Integrated sedimentological studies, sequential analysis and clay mineralogy on the lower Eocene rocks
in the Western Desert provided important information on the reconstruction of the depositional basin,
cyclicity, and paleoclimatic conditions. Two formations are recognized; the Esna and Farafra formations,
with a gradational contact in-between. The studied sequence exhibits lateral facies changes as revealed
from field and microfacies investigations. Eight facies were recognized and summarized in a carbonate
ramp model. It represents also a general regressive trend, which records a transition from an outer ramp
into a peritidal zone. The facies stacking patterns constitute several kinds of meter-scale, shallowingupward
cycles. Two different types of depositional cycles are here defined. The stratigraphic sections
show a hierarchical organization of many cycles defined by five depositional sequences. It is suggested
that composite eustatic sea level oscillations caused by cyclic perturbations of the Earth’s orbit played
a fundamental role in determining the formation of the observed hierarchical cyclic organization. Summing
up, it is believed that the paleotopography had resulted from the impact of the Syrian Arc Folding
System. A confusing additional complication is introduced by syndepositional sedimentary structures,
especially during the late Cretaceous/Eocene times, coupled by several tensional forces. Clay mineralogy
has revealed the presence of smectite, kaolinite and illite.
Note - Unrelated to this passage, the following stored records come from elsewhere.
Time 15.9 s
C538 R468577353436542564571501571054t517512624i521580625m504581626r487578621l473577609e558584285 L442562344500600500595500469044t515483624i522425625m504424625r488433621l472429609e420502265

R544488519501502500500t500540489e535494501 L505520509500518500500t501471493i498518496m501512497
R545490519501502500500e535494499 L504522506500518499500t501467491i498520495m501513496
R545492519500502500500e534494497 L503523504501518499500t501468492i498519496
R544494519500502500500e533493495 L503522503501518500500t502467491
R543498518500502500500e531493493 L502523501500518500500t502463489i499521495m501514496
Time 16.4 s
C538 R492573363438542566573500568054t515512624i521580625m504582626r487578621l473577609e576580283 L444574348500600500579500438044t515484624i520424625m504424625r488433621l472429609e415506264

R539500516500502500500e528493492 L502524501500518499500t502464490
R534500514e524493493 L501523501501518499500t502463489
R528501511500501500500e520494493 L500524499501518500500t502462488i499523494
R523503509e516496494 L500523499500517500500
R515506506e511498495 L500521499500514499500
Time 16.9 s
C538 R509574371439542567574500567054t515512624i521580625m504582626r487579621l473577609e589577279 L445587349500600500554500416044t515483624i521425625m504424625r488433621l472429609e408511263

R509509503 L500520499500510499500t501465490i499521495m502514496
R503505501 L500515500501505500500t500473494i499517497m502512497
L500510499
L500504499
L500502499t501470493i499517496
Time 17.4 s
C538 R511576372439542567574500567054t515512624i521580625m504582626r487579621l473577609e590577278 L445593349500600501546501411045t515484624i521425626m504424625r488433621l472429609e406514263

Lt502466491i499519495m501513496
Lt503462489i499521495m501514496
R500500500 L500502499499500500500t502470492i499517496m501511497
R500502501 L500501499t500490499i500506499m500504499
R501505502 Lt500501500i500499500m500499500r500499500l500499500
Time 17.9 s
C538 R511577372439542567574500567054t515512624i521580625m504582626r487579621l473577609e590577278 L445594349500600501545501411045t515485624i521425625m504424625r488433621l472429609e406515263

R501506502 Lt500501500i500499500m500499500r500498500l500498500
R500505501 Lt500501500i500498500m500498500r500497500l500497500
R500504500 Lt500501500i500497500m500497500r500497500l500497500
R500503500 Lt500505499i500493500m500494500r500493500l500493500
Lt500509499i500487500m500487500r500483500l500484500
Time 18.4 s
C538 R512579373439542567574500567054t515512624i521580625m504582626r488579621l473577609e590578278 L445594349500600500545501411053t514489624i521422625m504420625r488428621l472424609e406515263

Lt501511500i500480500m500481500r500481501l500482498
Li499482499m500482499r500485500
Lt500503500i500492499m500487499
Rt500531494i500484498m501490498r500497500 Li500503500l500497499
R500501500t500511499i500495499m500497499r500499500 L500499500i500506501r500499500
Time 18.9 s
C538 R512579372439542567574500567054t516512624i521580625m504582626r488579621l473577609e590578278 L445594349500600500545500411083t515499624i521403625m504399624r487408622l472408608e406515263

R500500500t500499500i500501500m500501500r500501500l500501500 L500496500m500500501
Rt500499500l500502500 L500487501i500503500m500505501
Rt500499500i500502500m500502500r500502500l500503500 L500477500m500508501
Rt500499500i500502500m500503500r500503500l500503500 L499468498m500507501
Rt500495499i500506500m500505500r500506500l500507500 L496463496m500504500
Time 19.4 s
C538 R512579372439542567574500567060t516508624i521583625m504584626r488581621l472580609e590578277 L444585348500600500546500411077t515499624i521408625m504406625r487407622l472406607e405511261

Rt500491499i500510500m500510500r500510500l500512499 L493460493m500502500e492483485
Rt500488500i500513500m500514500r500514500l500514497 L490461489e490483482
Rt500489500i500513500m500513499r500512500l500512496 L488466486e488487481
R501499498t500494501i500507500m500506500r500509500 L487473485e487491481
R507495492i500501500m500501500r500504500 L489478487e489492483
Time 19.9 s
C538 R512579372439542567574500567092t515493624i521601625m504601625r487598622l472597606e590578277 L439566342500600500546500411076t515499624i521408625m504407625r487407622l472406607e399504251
Their origin may be attributed to the gradual
increase in the amount of erosion of the newly elevated crystalline source rocks to the south of Egypt, in
areas of moderate rainfall and rapid weathering and/or to reworking processes of soils which presumably
developed on basement rocks. Changes in source rocks or climatic influence during the early Eocene may
account for the observed differences in clay mineral abundances.